Re: [PATCH] powerpc/pseries/cpuhp: respect current SMT when adding new CPU
From: Laurent Dufour <hidden>
Date: 2023-03-30 15:52:40
Also in:
lkml
On 13/02/2023 16:40:50, Nathan Lynch wrote:
Michal Suchánek [off-list ref] writes:quoted
On Mon, Feb 13, 2023 at 08:46:50AM -0600, Nathan Lynch wrote:quoted
Laurent Dufour [off-list ref] writes:quoted
When a new CPU is added, the kernel is activating all its threads. This leads to weird, but functional, result when adding CPU on a SMT 4 system for instance. Here the newly added CPU 1 has 8 threads while the other one has 4 threads active (system has been booted with the 'smt-enabled=4' kernel option): ltcden3-lp12:~ # ppc64_cpu --info Core 0: 0* 1* 2* 3* 4 5 6 7 Core 1: 8* 9* 10* 11* 12* 13* 14* 15* There is no SMT value in the kernel. It is possible to run unbalanced LPAR with 2 threads for a CPU, 4 for another one, and 5 on the latest. To work around this possibility, and assuming that the LPAR run with the same number of threads for each CPU, which is the common case,I am skeptical at best of baking that assumption into this code. Mixed SMT modes within a partition doesn't strike me as an unreasonable possibility for some use cases. And if that's wrong, then we should just add a global smt value instead of using heuristics.quoted
the number of active threads of the CPU doing the hot-plug operation is computed. Only that number of threads will be activated for the newly added CPU. This way on a LPAR running in SMT=4, newly added CPU will be running 4 threads, which is what a end user would expect.I could see why most users would prefer this new behavior. But surely some users have come to expect the existing behavior, which has been in place for years, and developed workarounds that might be broken by this change? I would suggest that to handle this well, we need to give user space more ability to tell the kernel what actions to take on added cores, on an opt-in basis. This could take the form of extending the DLPAR sysfs command set: Option 1 - Add a flag that tells the kernel not to online any threads at all; user space will online the desired threads later. Option 2 - Add an option that tells the kernel which SMT mode to apply.powerpc-utils grew some drmgr hooks recently so maybe the policy can be moved to userspace?I'm not sure whether the hook mechanism would come into play, but yes, I am suggesting that user space be given the option of overriding the kernel's current behavior.
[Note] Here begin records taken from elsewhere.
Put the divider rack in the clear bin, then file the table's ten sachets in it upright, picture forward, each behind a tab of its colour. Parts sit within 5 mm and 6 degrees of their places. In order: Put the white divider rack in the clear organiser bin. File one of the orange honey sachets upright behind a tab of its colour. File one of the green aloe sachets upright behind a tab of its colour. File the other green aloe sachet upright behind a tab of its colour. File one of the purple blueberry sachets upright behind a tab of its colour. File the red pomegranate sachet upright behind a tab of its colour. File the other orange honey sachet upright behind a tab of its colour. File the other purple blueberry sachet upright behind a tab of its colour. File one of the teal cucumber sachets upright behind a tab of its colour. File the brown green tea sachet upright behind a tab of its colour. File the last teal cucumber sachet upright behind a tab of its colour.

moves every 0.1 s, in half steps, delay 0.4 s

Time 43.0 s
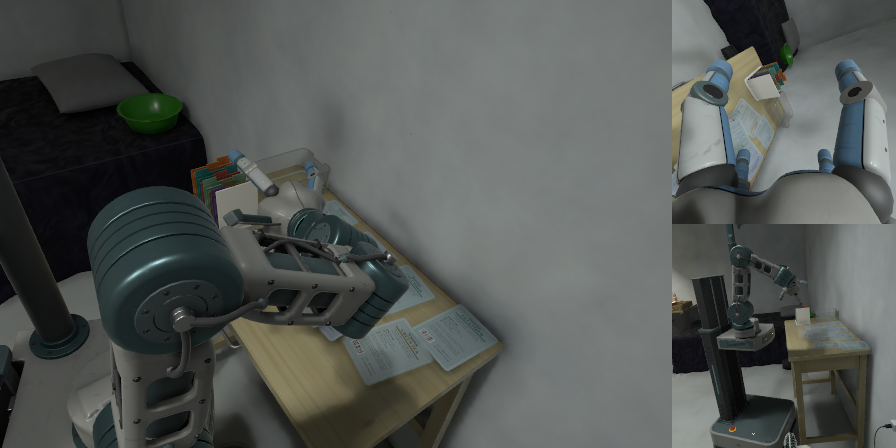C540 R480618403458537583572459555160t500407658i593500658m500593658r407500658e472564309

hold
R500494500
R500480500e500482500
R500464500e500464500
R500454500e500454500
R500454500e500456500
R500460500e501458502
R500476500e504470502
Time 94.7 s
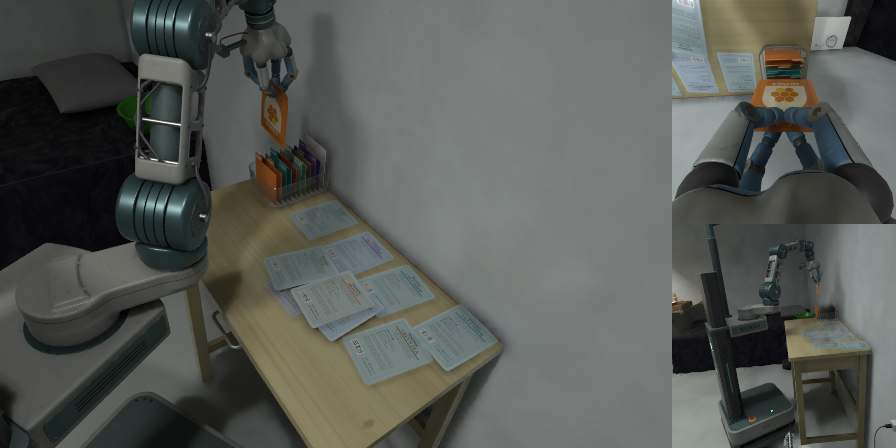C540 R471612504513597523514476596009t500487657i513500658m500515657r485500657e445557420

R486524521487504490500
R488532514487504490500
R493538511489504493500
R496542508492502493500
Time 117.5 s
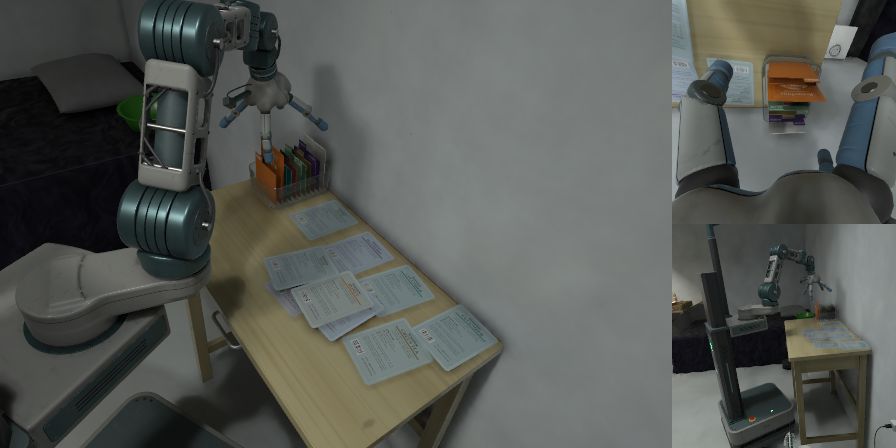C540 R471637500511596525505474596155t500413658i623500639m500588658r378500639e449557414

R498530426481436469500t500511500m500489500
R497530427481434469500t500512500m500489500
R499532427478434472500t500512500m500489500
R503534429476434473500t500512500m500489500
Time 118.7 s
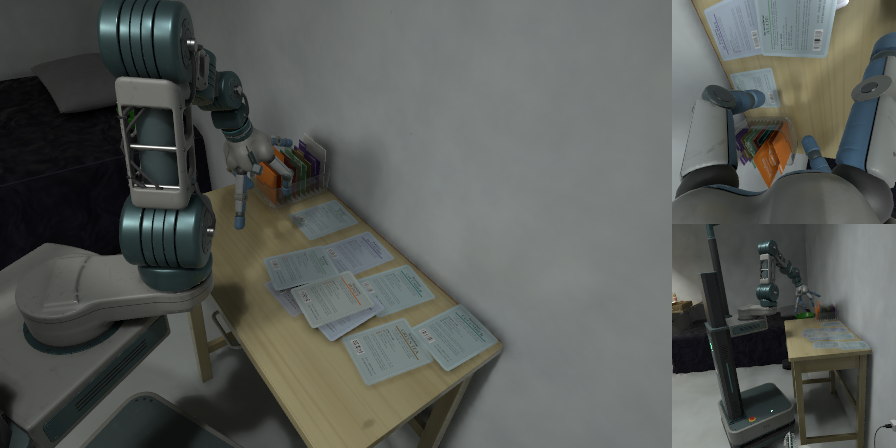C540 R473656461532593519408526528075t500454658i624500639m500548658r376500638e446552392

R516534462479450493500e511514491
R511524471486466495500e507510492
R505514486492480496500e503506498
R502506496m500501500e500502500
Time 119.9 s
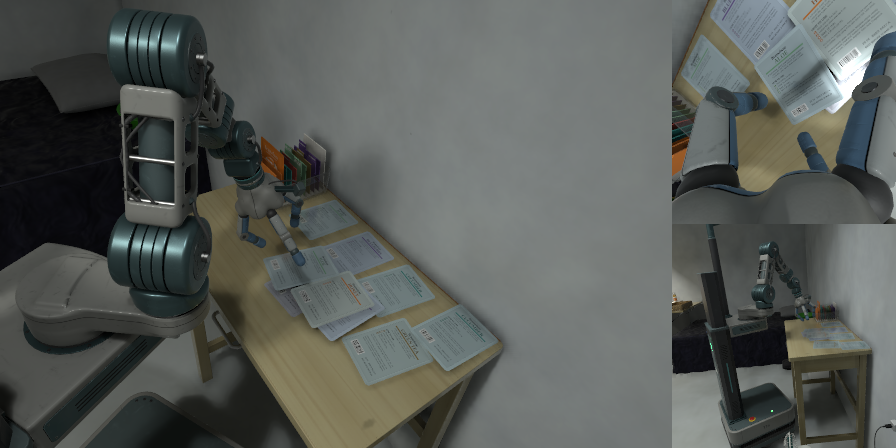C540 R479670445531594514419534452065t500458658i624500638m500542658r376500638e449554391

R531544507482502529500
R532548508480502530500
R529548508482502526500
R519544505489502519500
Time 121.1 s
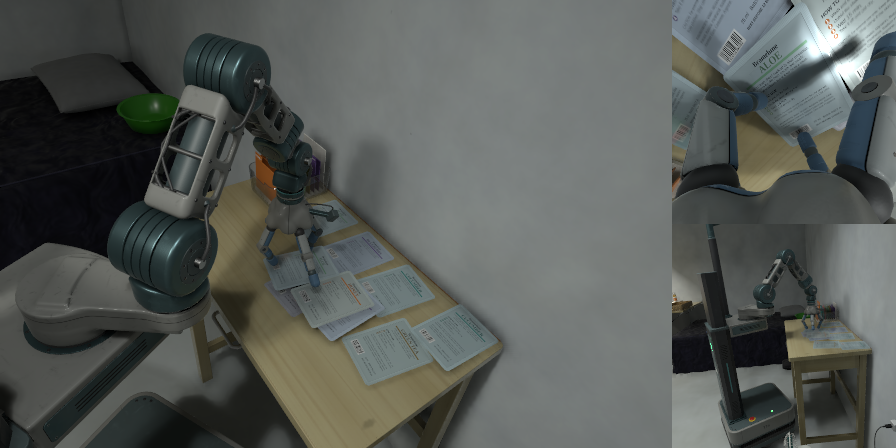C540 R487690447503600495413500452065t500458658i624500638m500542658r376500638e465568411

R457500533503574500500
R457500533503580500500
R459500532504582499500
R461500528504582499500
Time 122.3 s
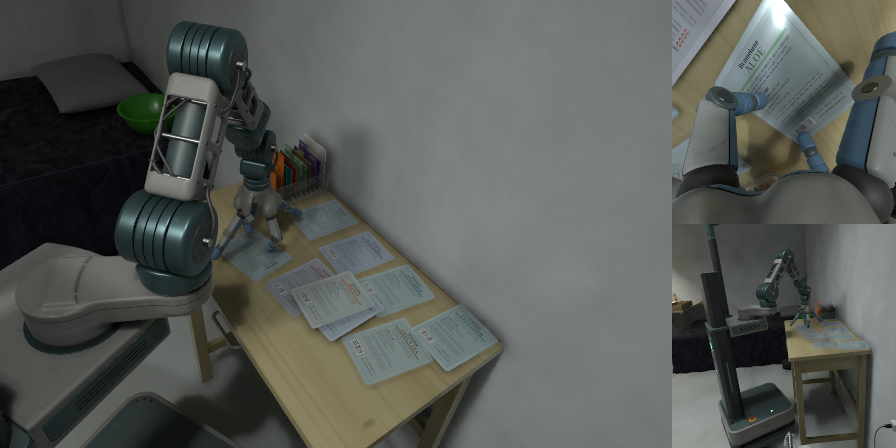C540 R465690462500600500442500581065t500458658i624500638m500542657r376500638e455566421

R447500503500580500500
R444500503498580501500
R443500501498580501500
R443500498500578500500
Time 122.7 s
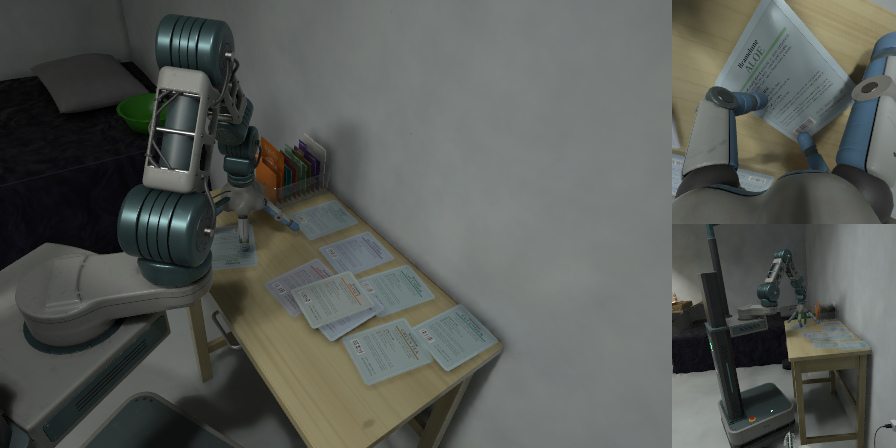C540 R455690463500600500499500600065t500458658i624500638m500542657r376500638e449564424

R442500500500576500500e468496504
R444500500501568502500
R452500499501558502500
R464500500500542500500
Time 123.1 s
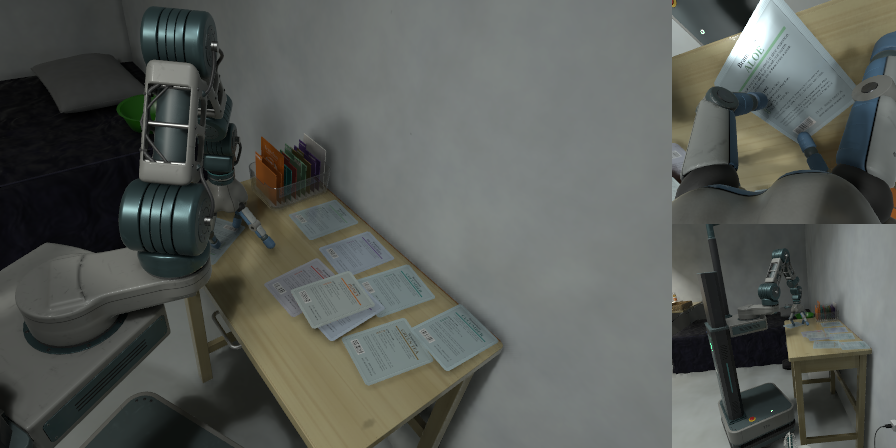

Indeed, that's not so easy. There are multiple ways for the SMT level to be impacted: - smt-enabled kernel option - smtstate systemctl service (if activated), saving SMT level at shutdown time to restore it a boot time - pseries-energyd daemon (if activated) could turn off threads - ppc64_cpu --smt=x user command - sysfs direct writing to turn off/on specific threads. There is no SMT level saved, on "disk" or in the kernel, and any of these options can interact in parallel. So from the user space point of view, the best we could do is looking for the SMT current values, there could be multiple values in the case of a mixed SMT state, peek one value and apply it. Extending the drmgr's hook is still valid, and I sent a patch series on the powerpc-utils mailing list to achieve that. However, changing the SMT level in that hook means that newly added CPU will be first turn on and there is a window where this threads could be seen active. Not a big deal but not turning on these extra threads looks better to me. That's being said, I can't see any benefit of a user space implementation compared to the option I'm proposing in that patch. Does anyone have a better idea? Cheers, Laurent.